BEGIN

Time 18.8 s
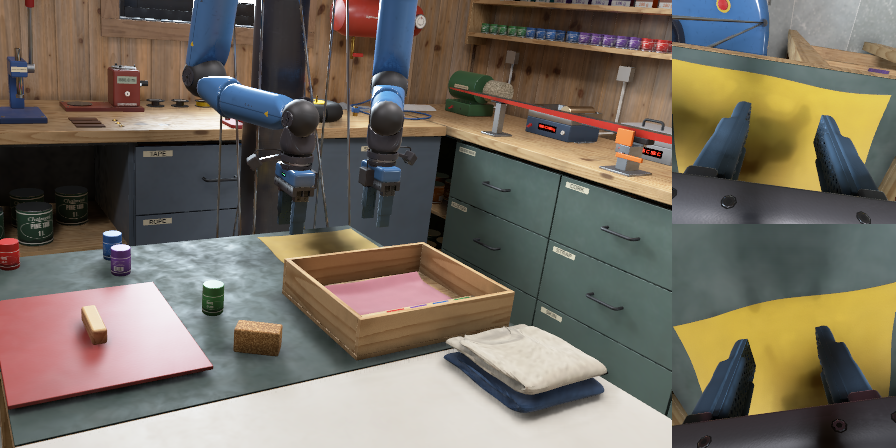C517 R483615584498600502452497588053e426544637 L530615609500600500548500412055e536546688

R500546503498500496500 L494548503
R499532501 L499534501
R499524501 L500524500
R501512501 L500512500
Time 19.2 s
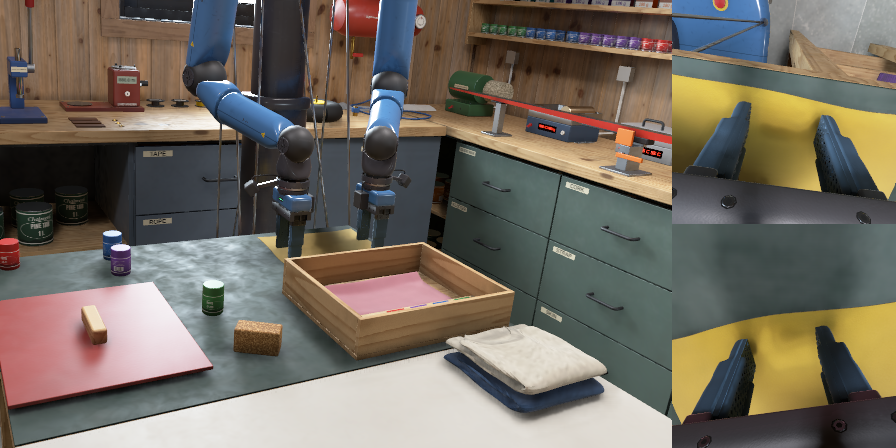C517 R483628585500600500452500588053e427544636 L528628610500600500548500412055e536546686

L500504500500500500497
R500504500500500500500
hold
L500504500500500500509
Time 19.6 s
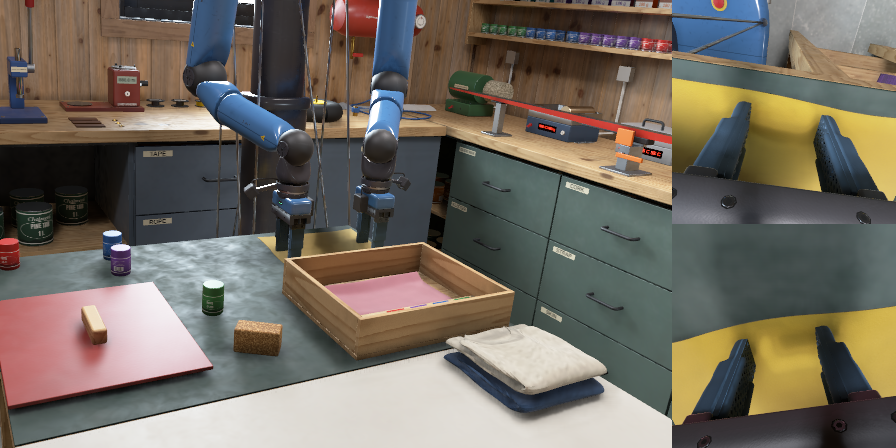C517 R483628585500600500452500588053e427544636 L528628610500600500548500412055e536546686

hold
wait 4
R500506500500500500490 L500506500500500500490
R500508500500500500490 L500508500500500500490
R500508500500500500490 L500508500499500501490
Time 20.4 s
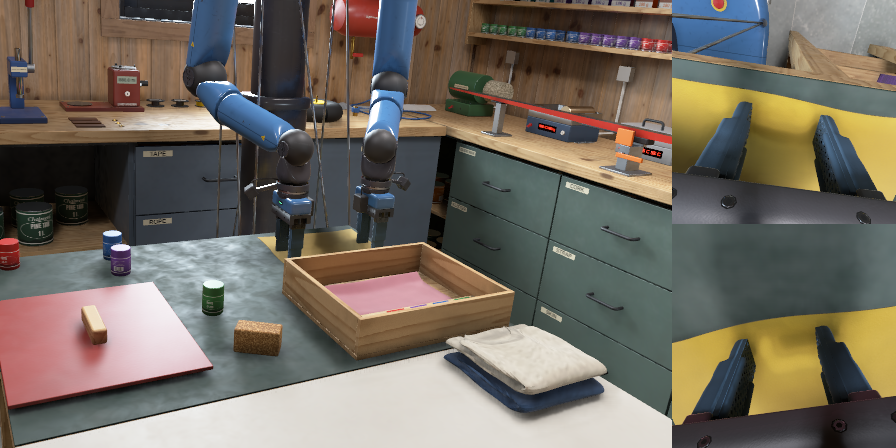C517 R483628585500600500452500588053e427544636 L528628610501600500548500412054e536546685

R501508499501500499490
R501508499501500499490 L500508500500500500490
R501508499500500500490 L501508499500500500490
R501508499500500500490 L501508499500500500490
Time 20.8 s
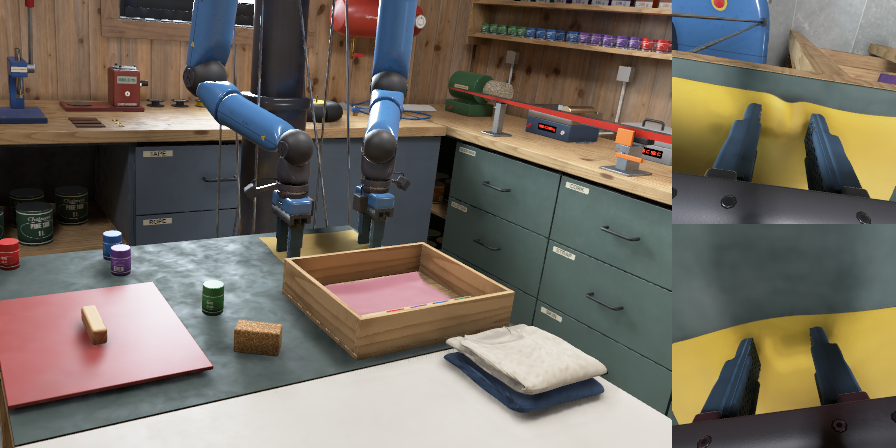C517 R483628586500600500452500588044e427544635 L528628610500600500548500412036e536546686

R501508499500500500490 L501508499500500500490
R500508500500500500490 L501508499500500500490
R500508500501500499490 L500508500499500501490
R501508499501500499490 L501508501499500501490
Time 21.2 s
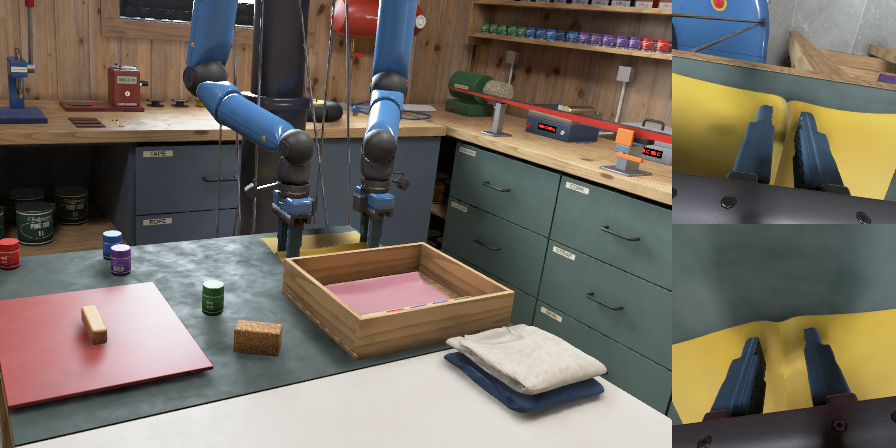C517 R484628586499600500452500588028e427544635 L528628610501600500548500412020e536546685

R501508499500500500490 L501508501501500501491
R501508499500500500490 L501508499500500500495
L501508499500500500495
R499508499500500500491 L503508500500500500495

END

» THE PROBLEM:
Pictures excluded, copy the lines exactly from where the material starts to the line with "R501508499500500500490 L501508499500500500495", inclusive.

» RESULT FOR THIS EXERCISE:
Time 18.8 s
C517 R483615584498600502452497588053e426544637 L530615609500600500548500412055e536546688

R500546503498500496500 L494548503
R499532501 L499534501
R499524501 L500524500
R501512501 L500512500
Time 19.2 s
C517 R483628585500600500452500588053e427544636 L528628610500600500548500412055e536546686

L500504500500500500497
R500504500500500500500
hold
L500504500500500500509
Time 19.6 s
C517 R483628585500600500452500588053e427544636 L528628610500600500548500412055e536546686

hold
wait 4
R500506500500500500490 L500506500500500500490
R500508500500500500490 L500508500500500500490
R500508500500500500490 L500508500499500501490
Time 20.4 s
C517 R483628585500600500452500588053e427544636 L528628610501600500548500412054e536546685

R501508499501500499490
R501508499501500499490 L500508500500500500490
R501508499500500500490 L501508499500500500490
R501508499500500500490 L501508499500500500490
Time 20.8 s
C517 R483628586500600500452500588044e427544635 L528628610500600500548500412036e536546686

R501508499500500500490 L501508499500500500490
R500508500500500500490 L501508499500500500490
R500508500501500499490 L500508500499500501490
R501508499501500499490 L501508501499500501490
Time 21.2 s
C517 R484628586499600500452500588028e427544635 L528628610501600500548500412020e536546685

R501508499500500500490 L501508501501500501491
R501508499500500500490 L501508499500500500495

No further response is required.